Bluesky connects to Snowflake via the Snowflake Database which contains metadata like historical queries, usage metrics, organizations and accounts. Bluesky uses such metadata to analyze underlying workloads, provide granular reporting, and provide efficiency optimization suggestions to improve performance and ROI of Snowflake.

Bluesky requires read-only access to the Snowflake Database and thus, will not be able to mutate any data in it. Bluesky requires no access to the actual business data (e.g. tables, materialized view, schema) in your Snowflake instance. 

Built with Security in Mind

Bluesky pulls Snowflake metadata from your instance via an Airbyte process. Metadata is stored and analyzed in  Bluesky's multi-tenant Snowflake instance where each customer's data is logically separated. The Bluesky platform is fully SOC-2 compliant.

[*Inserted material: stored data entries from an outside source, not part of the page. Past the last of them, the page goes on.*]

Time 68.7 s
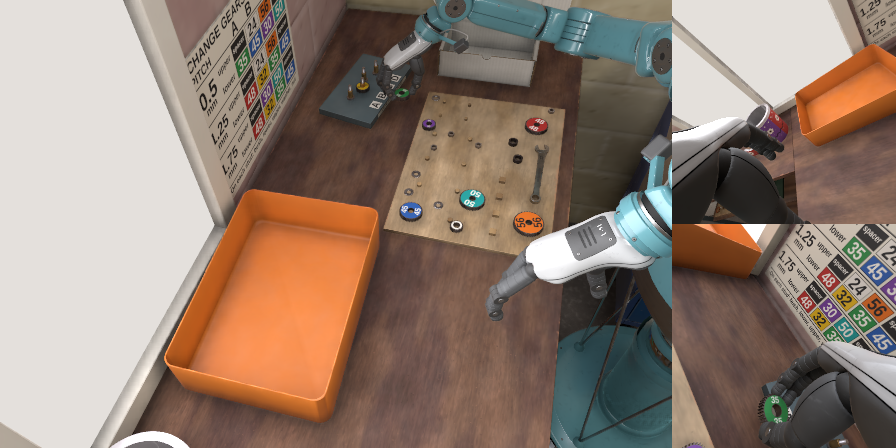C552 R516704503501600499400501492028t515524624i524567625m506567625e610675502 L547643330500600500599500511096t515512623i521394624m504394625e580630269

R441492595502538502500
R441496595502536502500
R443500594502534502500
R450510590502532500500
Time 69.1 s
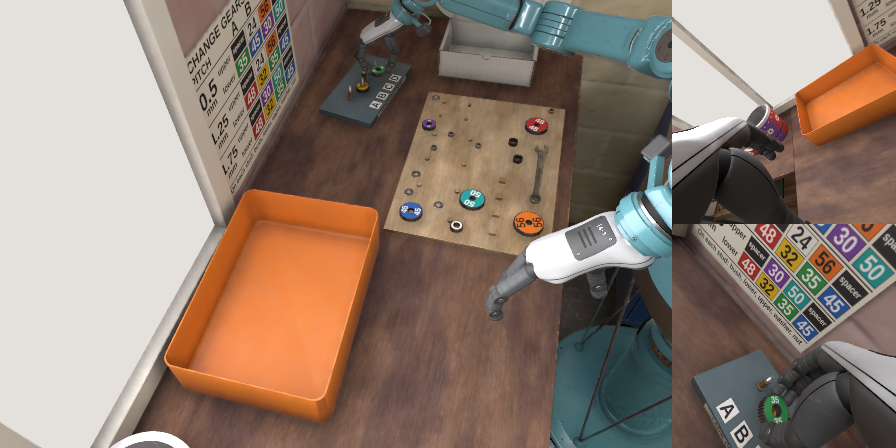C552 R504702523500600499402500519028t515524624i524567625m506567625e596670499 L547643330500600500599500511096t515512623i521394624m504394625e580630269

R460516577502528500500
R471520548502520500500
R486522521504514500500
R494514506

By default, Bluesky does not have read or write access to any of the customer's data that is stored in Snowflake. This access is tightly controlled during the onboarding process where customers create a new user for Bluesky with an extremely limited set of permissions.

Bluesky goes further than most tools when it comes to privacy. We have developed an opt-in feature that checks to make sure there is no identifiable data in the query text. All such data is scrubbed on the customer side never transmitted outside the account.

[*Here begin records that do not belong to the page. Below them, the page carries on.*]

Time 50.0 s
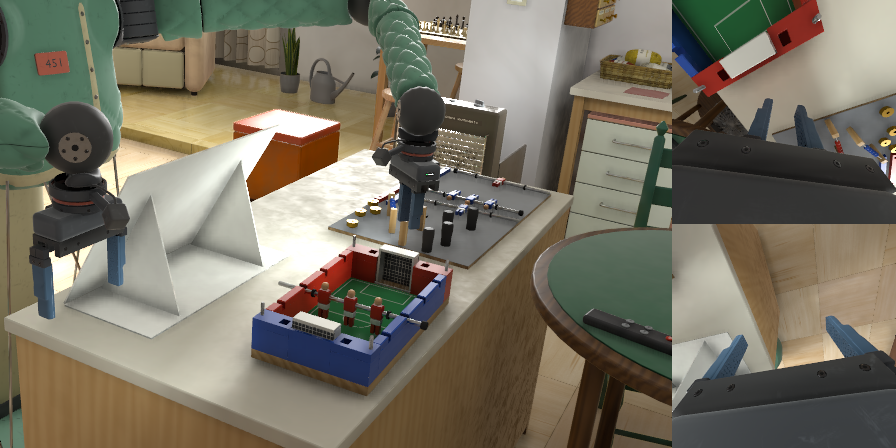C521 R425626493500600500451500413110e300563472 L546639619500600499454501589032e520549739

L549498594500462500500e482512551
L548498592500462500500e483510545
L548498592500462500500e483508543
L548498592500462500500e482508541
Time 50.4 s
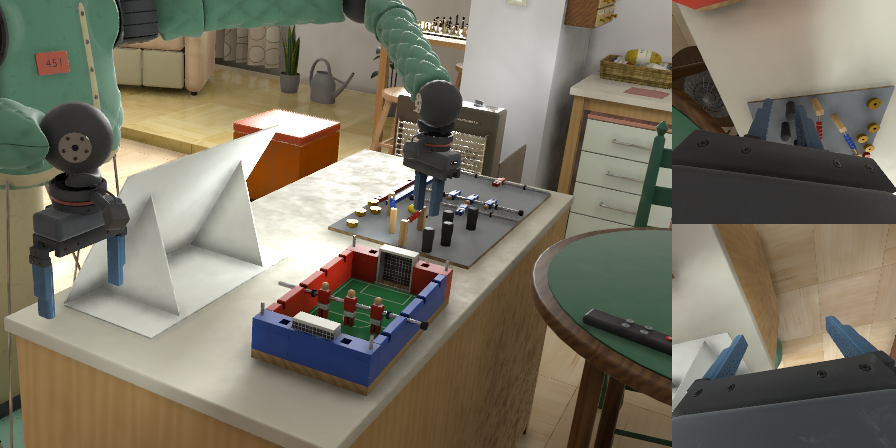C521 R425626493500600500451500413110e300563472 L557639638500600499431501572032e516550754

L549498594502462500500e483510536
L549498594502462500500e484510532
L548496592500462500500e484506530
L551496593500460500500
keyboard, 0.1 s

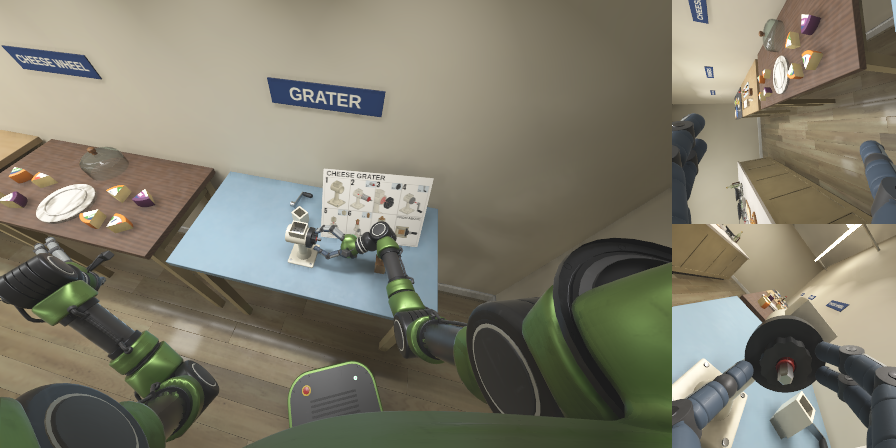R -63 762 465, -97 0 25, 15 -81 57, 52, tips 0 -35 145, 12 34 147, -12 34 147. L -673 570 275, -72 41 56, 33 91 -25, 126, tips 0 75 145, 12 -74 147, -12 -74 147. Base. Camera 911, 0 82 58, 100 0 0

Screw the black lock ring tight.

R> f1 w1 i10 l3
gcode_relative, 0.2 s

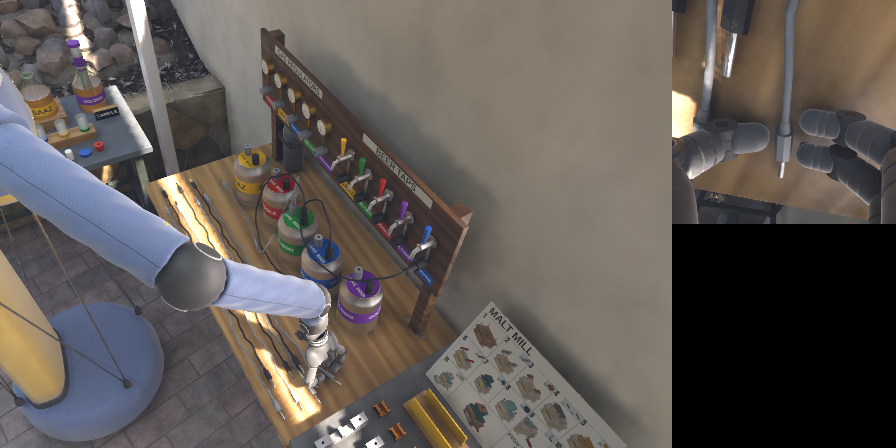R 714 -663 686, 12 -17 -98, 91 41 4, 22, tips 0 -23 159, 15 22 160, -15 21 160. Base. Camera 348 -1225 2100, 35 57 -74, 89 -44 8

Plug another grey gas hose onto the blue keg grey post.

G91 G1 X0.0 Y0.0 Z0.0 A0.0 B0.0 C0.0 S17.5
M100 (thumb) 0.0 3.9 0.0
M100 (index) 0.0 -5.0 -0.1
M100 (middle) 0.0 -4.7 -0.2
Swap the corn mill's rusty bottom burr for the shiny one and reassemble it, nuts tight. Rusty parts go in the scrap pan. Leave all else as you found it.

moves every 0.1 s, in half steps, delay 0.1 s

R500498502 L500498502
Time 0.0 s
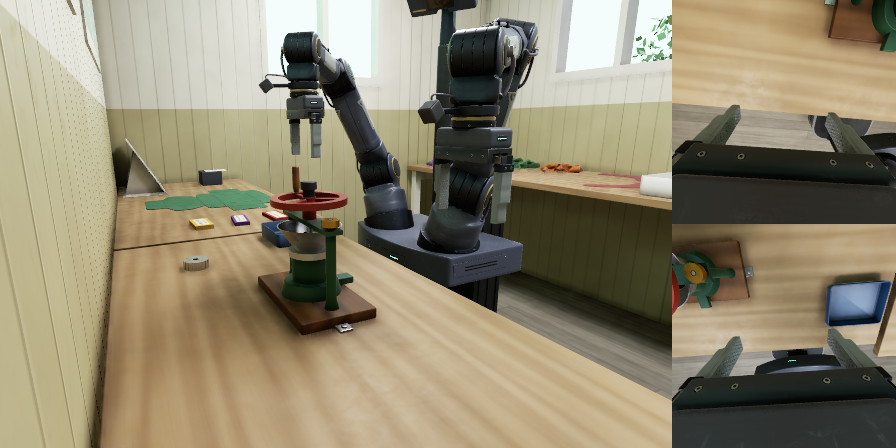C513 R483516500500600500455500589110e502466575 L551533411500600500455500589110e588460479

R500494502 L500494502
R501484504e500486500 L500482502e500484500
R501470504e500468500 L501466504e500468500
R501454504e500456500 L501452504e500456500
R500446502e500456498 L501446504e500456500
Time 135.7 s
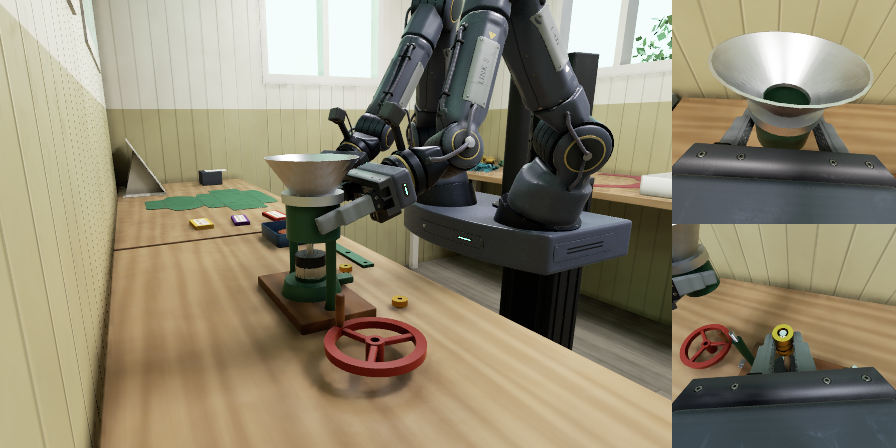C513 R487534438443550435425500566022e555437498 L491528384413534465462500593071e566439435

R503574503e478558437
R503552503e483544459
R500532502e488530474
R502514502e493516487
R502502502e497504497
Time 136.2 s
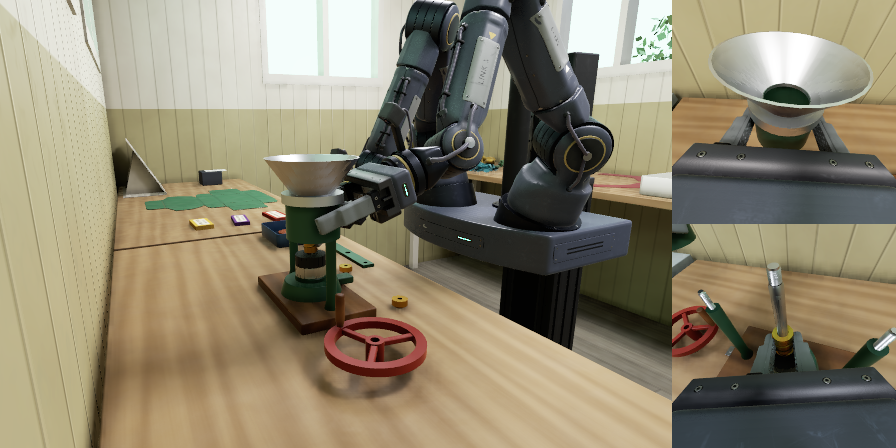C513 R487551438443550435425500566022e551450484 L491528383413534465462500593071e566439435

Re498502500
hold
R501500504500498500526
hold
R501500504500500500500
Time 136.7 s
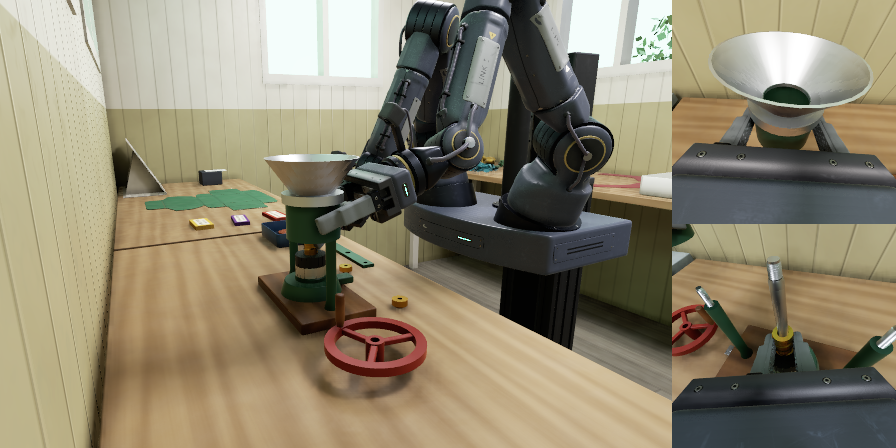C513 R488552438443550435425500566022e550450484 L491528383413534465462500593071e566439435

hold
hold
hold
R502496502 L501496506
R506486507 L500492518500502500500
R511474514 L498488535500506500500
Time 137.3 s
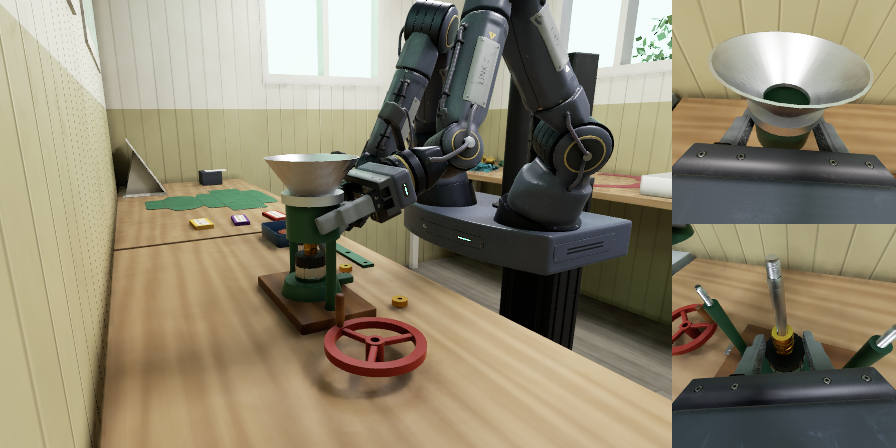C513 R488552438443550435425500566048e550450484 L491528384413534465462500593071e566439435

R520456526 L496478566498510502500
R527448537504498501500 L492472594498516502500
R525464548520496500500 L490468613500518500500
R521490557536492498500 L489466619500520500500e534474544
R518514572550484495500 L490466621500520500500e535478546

Bluesky does not process any of your data. It only has read-only access to your Snowflake warehouses. Bluesky data is also encrypted both in transit and at rest. The following instructions describe how to create a read-only user with the appropriate level of access. The steps needed to create this user must be completed by a user with the AccountAdmin role.

Set Up Instructions

In the following script, we will use the Snowflake admin role to create a user and a role for Bluesky with minimal privileges. The reason why we’re using the accountadmin role is because it’s the only role that can provide the Snowflake metadata which Bluesky reads to provide its analysis. The only thing that the Bluesky user will be able to do is read usage data. You will be able to track all the activity of the Bluesky user in the Snowflake UI and in the query history.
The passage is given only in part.